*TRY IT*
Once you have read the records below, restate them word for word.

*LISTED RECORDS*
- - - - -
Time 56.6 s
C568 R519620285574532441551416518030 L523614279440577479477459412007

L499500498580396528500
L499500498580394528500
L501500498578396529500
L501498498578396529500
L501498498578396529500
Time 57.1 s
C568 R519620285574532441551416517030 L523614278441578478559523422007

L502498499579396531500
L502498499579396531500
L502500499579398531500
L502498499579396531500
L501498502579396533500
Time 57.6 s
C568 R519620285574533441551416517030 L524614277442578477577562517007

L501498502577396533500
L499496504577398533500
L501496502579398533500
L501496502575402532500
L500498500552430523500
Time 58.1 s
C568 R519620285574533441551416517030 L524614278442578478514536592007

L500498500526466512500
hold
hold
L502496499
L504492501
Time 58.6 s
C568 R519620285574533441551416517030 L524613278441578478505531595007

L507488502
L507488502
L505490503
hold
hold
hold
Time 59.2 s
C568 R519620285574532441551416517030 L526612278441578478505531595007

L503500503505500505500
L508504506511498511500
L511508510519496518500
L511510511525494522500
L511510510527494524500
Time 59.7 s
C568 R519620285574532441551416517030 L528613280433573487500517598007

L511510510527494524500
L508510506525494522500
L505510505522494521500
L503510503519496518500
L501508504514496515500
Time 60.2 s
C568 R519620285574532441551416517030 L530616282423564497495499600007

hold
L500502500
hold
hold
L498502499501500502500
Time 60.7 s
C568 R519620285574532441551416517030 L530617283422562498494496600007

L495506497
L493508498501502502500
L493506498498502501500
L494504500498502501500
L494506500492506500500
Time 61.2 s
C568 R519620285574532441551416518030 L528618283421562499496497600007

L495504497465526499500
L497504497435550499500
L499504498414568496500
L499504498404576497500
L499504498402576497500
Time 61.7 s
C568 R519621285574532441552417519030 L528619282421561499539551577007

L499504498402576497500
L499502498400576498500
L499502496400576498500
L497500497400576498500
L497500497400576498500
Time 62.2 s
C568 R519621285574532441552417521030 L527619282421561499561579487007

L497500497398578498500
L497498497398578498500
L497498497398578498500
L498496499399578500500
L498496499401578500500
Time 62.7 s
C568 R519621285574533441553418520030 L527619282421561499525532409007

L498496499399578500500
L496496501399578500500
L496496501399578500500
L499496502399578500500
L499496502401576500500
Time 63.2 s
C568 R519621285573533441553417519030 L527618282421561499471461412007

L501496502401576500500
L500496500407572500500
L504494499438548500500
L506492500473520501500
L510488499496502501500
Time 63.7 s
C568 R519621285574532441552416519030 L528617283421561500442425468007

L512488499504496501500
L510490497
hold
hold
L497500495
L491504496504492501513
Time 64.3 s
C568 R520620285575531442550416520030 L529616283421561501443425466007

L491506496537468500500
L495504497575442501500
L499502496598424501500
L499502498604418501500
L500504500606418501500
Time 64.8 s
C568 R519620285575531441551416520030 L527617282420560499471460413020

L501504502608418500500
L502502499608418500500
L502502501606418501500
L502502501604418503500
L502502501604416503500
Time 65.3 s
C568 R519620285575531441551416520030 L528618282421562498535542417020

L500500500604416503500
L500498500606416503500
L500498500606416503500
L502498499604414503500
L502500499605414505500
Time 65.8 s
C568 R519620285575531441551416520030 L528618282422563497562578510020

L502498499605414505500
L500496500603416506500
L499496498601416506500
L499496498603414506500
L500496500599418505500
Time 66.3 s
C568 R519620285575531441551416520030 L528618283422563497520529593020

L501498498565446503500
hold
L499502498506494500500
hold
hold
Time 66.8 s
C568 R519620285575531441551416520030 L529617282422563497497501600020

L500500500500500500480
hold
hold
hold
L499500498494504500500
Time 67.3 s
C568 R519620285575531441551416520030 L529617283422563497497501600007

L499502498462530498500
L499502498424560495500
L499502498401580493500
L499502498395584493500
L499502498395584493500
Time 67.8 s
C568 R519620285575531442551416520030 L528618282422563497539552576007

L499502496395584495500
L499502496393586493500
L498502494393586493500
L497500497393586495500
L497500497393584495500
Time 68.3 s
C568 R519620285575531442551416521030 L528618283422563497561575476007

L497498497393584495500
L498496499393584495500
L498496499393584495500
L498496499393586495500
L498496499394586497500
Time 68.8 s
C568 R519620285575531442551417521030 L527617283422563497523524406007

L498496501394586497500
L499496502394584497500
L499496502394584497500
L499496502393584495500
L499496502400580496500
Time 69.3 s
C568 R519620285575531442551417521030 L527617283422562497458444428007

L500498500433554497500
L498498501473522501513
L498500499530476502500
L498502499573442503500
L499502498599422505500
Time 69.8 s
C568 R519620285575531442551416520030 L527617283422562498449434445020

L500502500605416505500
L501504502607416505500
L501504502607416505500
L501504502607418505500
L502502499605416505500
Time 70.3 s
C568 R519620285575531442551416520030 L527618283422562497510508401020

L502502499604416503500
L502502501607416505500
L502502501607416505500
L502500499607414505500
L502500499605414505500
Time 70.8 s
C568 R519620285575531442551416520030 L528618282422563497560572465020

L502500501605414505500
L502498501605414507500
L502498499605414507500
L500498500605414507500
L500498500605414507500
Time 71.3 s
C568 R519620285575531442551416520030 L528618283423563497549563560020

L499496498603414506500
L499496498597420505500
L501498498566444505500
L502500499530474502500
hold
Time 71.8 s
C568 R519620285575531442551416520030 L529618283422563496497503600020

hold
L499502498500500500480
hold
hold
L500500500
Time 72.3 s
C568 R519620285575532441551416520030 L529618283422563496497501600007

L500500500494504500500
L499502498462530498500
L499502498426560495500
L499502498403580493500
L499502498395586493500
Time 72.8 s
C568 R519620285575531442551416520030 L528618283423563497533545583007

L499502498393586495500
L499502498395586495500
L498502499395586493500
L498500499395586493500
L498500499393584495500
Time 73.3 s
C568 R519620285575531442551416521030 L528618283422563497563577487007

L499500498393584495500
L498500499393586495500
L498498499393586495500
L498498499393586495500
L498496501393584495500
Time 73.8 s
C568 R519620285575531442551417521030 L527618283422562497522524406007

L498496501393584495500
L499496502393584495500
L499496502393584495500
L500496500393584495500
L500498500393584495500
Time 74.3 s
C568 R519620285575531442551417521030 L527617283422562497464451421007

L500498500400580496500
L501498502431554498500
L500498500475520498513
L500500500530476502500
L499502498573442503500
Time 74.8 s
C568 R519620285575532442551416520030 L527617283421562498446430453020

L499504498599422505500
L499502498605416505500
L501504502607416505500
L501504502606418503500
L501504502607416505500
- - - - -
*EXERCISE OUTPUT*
Time 56.6 s
C568 R519620285574532441551416518030 L523614279440577479477459412007

L499500498580396528500
L499500498580394528500
L501500498578396529500
L501498498578396529500
L501498498578396529500
Time 57.1 s
C568 R519620285574532441551416517030 L523614278441578478559523422007

L502498499579396531500
L502498499579396531500
L502500499579398531500
L502498499579396531500
L501498502579396533500
Time 57.6 s
C568 R519620285574533441551416517030 L524614277442578477577562517007

L501498502577396533500
L499496504577398533500
L501496502579398533500
L501496502575402532500
L500498500552430523500
Time 58.1 s
C568 R519620285574533441551416517030 L524614278442578478514536592007

L500498500526466512500
hold
hold
L502496499
L504492501
Time 58.6 s
C568 R519620285574533441551416517030 L524613278441578478505531595007

L507488502
L507488502
L505490503
hold
hold
hold
Time 59.2 s
C568 R519620285574532441551416517030 L526612278441578478505531595007

L503500503505500505500
L508504506511498511500
L511508510519496518500
L511510511525494522500
L511510510527494524500
Time 59.7 s
C568 R519620285574532441551416517030 L528613280433573487500517598007

L511510510527494524500
L508510506525494522500
L505510505522494521500
L503510503519496518500
L501508504514496515500
Time 60.2 s
C568 R519620285574532441551416517030 L530616282423564497495499600007

hold
L500502500
hold
hold
L498502499501500502500
Time 60.7 s
C568 R519620285574532441551416517030 L530617283422562498494496600007

L495506497
L493508498501502502500
L493506498498502501500
L494504500498502501500
L494506500492506500500
Time 61.2 s
C568 R519620285574532441551416518030 L528618283421562499496497600007

L495504497465526499500
L497504497435550499500
L499504498414568496500
L499504498404576497500
L499504498402576497500
Time 61.7 s
C568 R519621285574532441552417519030 L528619282421561499539551577007

L499504498402576497500
L499502498400576498500
L499502496400576498500
L497500497400576498500
L497500497400576498500
Time 62.2 s
C568 R519621285574532441552417521030 L527619282421561499561579487007

L497500497398578498500
L497498497398578498500
L497498497398578498500
L498496499399578500500
L498496499401578500500
Time 62.7 s
C568 R519621285574533441553418520030 L527619282421561499525532409007

L498496499399578500500
L496496501399578500500
L496496501399578500500
L499496502399578500500
L499496502401576500500
Time 63.2 s
C568 R519621285573533441553417519030 L527618282421561499471461412007

L501496502401576500500
L500496500407572500500
L504494499438548500500
L506492500473520501500
L510488499496502501500
Time 63.7 s
C568 R519621285574532441552416519030 L528617283421561500442425468007

L512488499504496501500
L510490497
hold
hold
L497500495
L491504496504492501513
Time 64.3 s
C568 R520620285575531442550416520030 L529616283421561501443425466007

L491506496537468500500
L495504497575442501500
L499502496598424501500
L499502498604418501500
L500504500606418501500
Time 64.8 s
C568 R519620285575531441551416520030 L527617282420560499471460413020

L501504502608418500500
L502502499608418500500
L502502501606418501500
L502502501604418503500
L502502501604416503500
Time 65.3 s
C568 R519620285575531441551416520030 L528618282421562498535542417020

L500500500604416503500
L500498500606416503500
L500498500606416503500
L502498499604414503500
L502500499605414505500
Time 65.8 s
C568 R519620285575531441551416520030 L528618282422563497562578510020

L502498499605414505500
L500496500603416506500
L499496498601416506500
L499496498603414506500
L500496500599418505500
Time 66.3 s
C568 R519620285575531441551416520030 L528618283422563497520529593020

L501498498565446503500
hold
L499502498506494500500
hold
hold
Time 66.8 s
C568 R519620285575531441551416520030 L529617282422563497497501600020

L500500500500500500480
hold
hold
hold
L499500498494504500500
Time 67.3 s
C568 R519620285575531441551416520030 L529617283422563497497501600007

L499502498462530498500
L499502498424560495500
L499502498401580493500
L499502498395584493500
L499502498395584493500
Time 67.8 s
C568 R519620285575531442551416520030 L528618282422563497539552576007

L499502496395584495500
L499502496393586493500
L498502494393586493500
L497500497393586495500
L497500497393584495500
Time 68.3 s
C568 R519620285575531442551416521030 L528618283422563497561575476007

L497498497393584495500
L498496499393584495500
L498496499393584495500
L498496499393586495500
L498496499394586497500
Time 68.8 s
C568 R519620285575531442551417521030 L527617283422563497523524406007

L498496501394586497500
L499496502394584497500
L499496502394584497500
L499496502393584495500
L499496502400580496500
Time 69.3 s
C568 R519620285575531442551417521030 L527617283422562497458444428007

L500498500433554497500
L498498501473522501513
L498500499530476502500
L498502499573442503500
L499502498599422505500
Time 69.8 s
C568 R519620285575531442551416520030 L527617283422562498449434445020

L500502500605416505500
L501504502607416505500
L501504502607416505500
L501504502607418505500
L502502499605416505500
Time 70.3 s
C568 R519620285575531442551416520030 L527618283422562497510508401020

L502502499604416503500
L502502501607416505500
L502502501607416505500
L502500499607414505500
L502500499605414505500
Time 70.8 s
C568 R519620285575531442551416520030 L528618282422563497560572465020

L502500501605414505500
L502498501605414507500
L502498499605414507500
L500498500605414507500
L500498500605414507500
Time 71.3 s
C568 R519620285575531442551416520030 L528618283423563497549563560020

L499496498603414506500
L499496498597420505500
L501498498566444505500
L502500499530474502500
hold
Time 71.8 s
C568 R519620285575531442551416520030 L529618283422563496497503600020

hold
L499502498500500500480
hold
hold
L500500500
Time 72.3 s
C568 R519620285575532441551416520030 L529618283422563496497501600007

L500500500494504500500
L499502498462530498500
L499502498426560495500
L499502498403580493500
L499502498395586493500
Time 72.8 s
C568 R519620285575531442551416520030 L528618283423563497533545583007

L499502498393586495500
L499502498395586495500
L498502499395586493500
L498500499395586493500
L498500499393584495500
Time 73.3 s
C568 R519620285575531442551416521030 L528618283422563497563577487007

L499500498393584495500
L498500499393586495500
L498498499393586495500
L498498499393586495500
L498496501393584495500
Time 73.8 s
C568 R519620285575531442551417521030 L527618283422562497522524406007

L498496501393584495500
L499496502393584495500
L499496502393584495500
L500496500393584495500
L500498500393584495500
Time 74.3 s
C568 R519620285575531442551417521030 L527617283422562497464451421007

L500498500400580496500
L501498502431554498500
L500498500475520498513
L500500500530476502500
L499502498573442503500
Time 74.8 s
C568 R519620285575532442551416520030 L527617283421562498446430453020

L499504498599422505500
L499502498605416505500
L501504502607416505500
L501504502606418503500
L501504502607416505500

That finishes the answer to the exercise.